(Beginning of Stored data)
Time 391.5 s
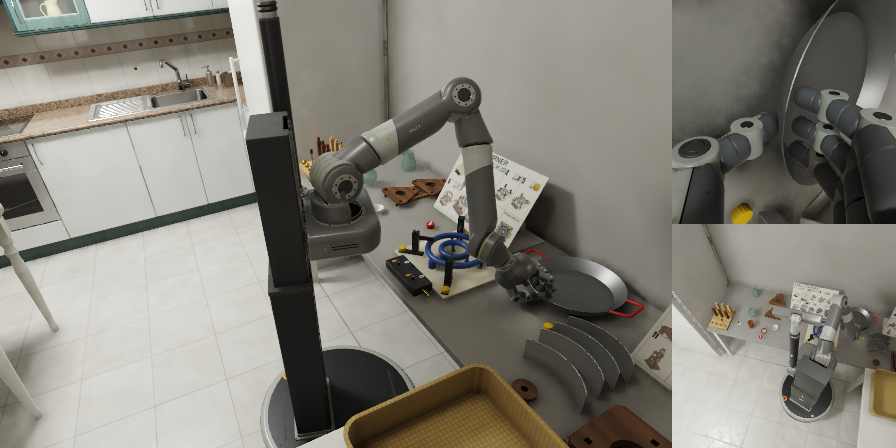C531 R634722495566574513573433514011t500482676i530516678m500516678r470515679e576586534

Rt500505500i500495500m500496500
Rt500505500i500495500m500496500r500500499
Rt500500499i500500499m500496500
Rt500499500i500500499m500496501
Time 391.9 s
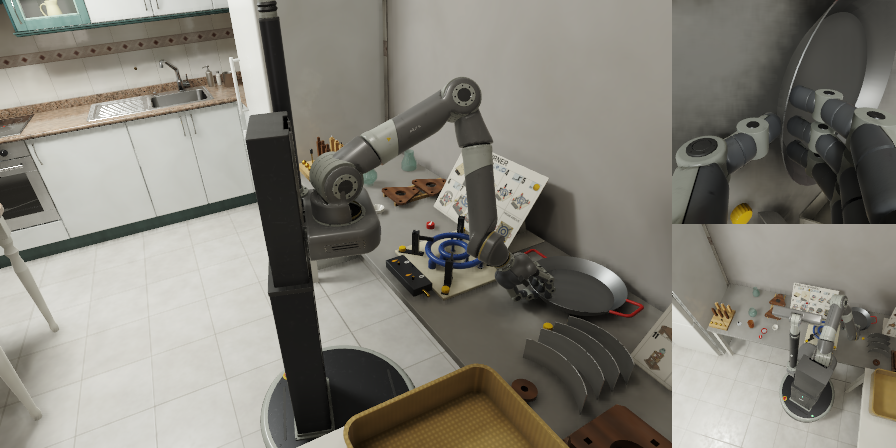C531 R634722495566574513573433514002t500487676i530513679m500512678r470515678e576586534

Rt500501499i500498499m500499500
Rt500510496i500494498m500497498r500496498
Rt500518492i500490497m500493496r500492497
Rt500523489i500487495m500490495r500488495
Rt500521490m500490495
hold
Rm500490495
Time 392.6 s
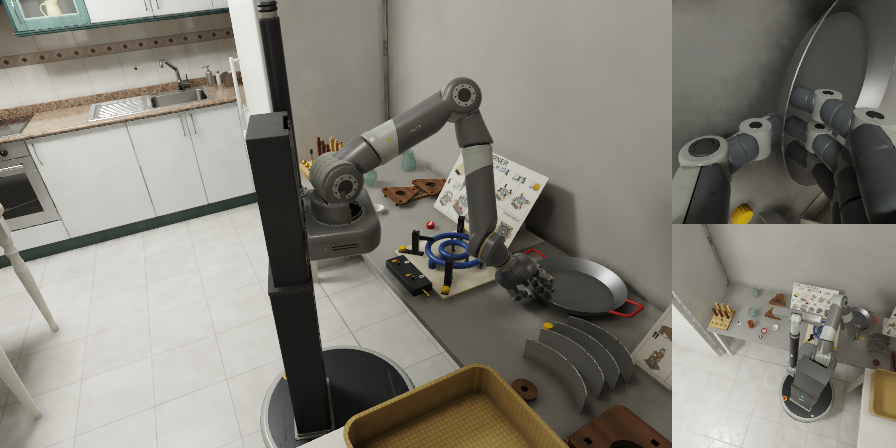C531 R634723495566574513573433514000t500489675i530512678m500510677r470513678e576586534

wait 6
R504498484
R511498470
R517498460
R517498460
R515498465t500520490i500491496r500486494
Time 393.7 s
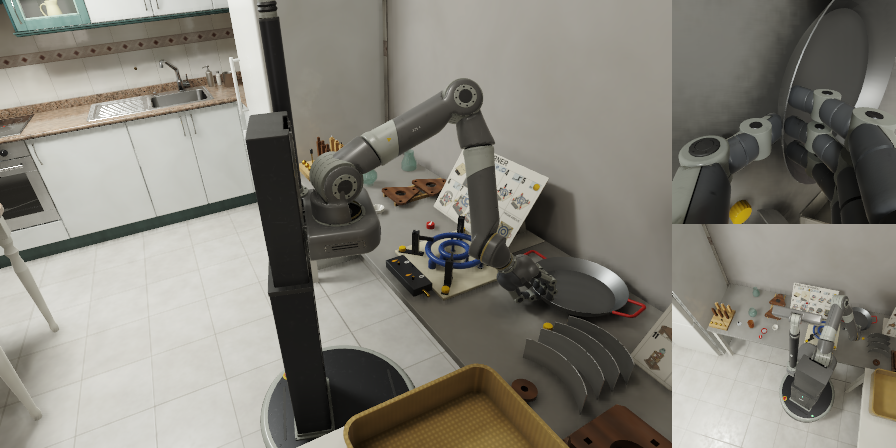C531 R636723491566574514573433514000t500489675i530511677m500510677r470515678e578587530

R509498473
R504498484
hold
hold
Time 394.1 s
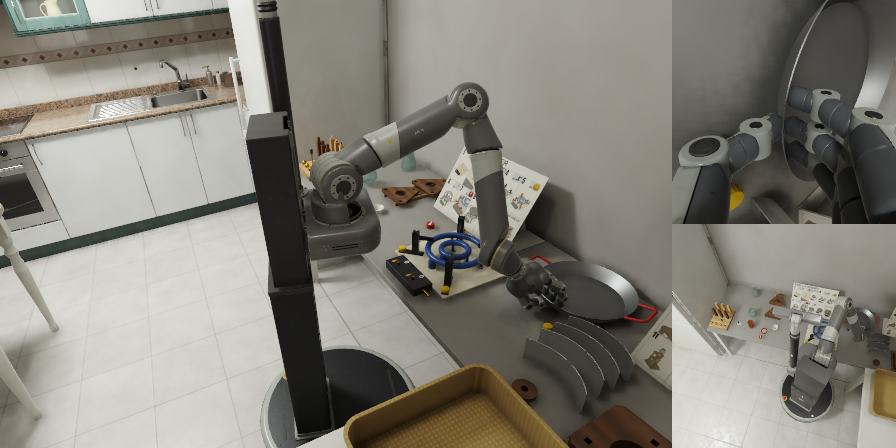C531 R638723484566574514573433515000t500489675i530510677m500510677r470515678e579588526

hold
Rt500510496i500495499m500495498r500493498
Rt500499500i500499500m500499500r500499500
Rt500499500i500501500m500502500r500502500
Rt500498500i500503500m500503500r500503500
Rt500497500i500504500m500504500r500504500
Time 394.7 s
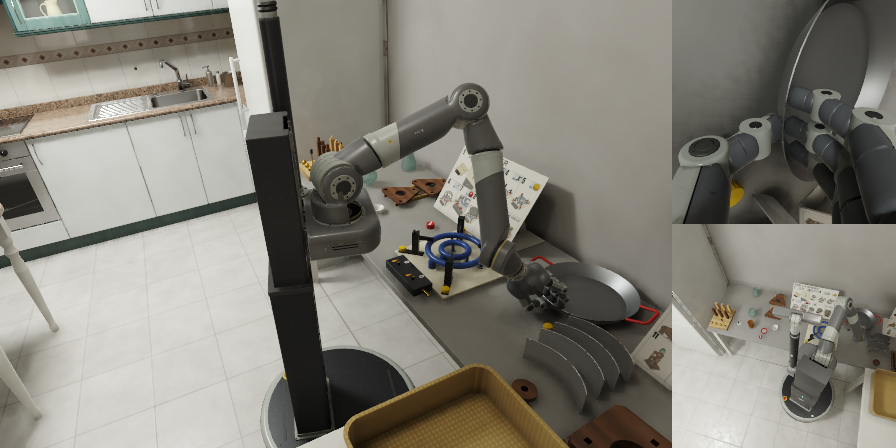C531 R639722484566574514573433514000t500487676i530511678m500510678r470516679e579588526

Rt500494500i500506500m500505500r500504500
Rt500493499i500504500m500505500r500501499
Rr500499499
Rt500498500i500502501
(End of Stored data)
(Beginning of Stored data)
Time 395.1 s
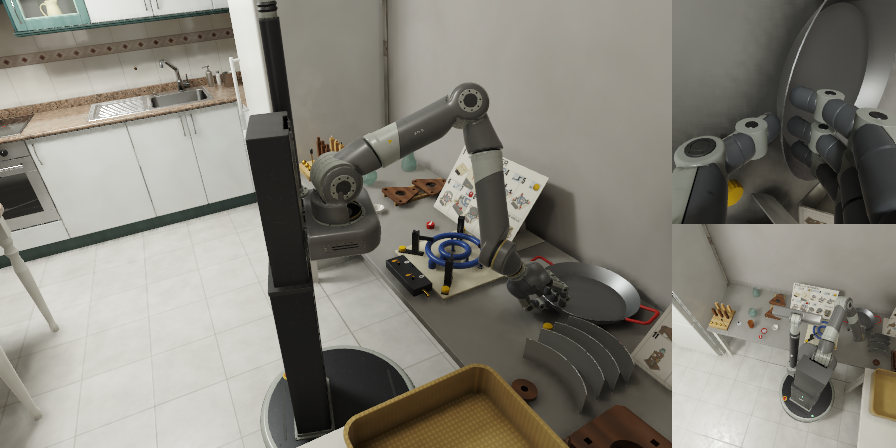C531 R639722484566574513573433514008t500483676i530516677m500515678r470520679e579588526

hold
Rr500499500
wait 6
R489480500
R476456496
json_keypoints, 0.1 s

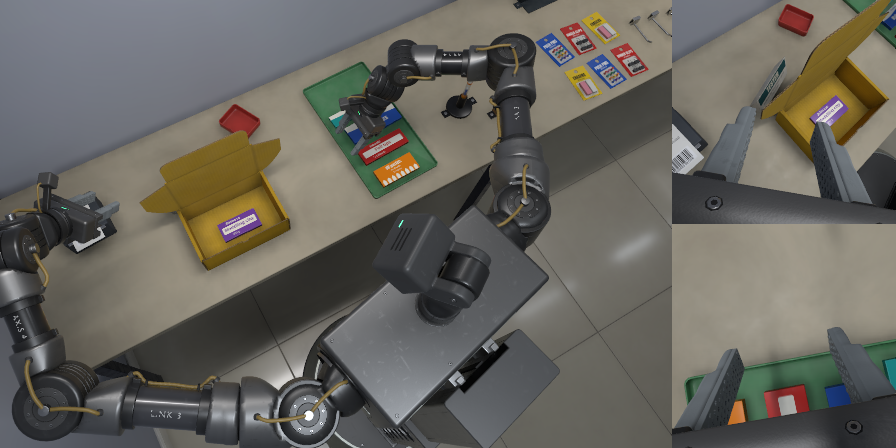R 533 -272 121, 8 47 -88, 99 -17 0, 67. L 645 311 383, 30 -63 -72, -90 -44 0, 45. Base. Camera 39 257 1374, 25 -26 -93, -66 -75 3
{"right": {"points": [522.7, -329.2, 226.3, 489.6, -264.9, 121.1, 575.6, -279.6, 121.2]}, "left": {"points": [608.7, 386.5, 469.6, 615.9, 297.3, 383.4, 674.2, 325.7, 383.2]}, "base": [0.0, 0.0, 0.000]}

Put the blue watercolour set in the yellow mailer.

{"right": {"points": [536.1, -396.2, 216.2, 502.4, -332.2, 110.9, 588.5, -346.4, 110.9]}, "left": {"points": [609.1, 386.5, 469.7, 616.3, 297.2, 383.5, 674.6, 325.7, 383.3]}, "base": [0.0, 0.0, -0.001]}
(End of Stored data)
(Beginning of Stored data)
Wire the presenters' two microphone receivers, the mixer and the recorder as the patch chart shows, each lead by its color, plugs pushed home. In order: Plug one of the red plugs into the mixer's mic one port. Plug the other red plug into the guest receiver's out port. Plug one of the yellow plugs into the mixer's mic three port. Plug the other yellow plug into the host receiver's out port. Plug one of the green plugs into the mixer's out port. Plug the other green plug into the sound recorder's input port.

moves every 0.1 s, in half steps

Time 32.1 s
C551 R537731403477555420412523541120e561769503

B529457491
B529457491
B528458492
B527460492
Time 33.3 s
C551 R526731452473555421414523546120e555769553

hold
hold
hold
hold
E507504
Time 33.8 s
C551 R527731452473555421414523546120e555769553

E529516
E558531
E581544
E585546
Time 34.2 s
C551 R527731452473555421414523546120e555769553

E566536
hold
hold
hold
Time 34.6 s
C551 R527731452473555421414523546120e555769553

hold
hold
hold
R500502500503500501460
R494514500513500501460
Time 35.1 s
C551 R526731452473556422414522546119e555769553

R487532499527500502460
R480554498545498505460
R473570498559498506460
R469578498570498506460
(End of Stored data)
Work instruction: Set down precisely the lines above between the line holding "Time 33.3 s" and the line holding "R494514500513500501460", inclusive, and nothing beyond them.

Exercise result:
Time 33.3 s
C551 R526731452473555421414523546120e555769553

hold
hold
hold
hold
E507504
Time 33.8 s
C551 R527731452473555421414523546120e555769553

E529516
E558531
E581544
E585546
Time 34.2 s
C551 R527731452473555421414523546120e555769553

E566536
hold
hold
hold
Time 34.6 s
C551 R527731452473555421414523546120e555769553

hold
hold
hold
R500502500503500501460
R494514500513500501460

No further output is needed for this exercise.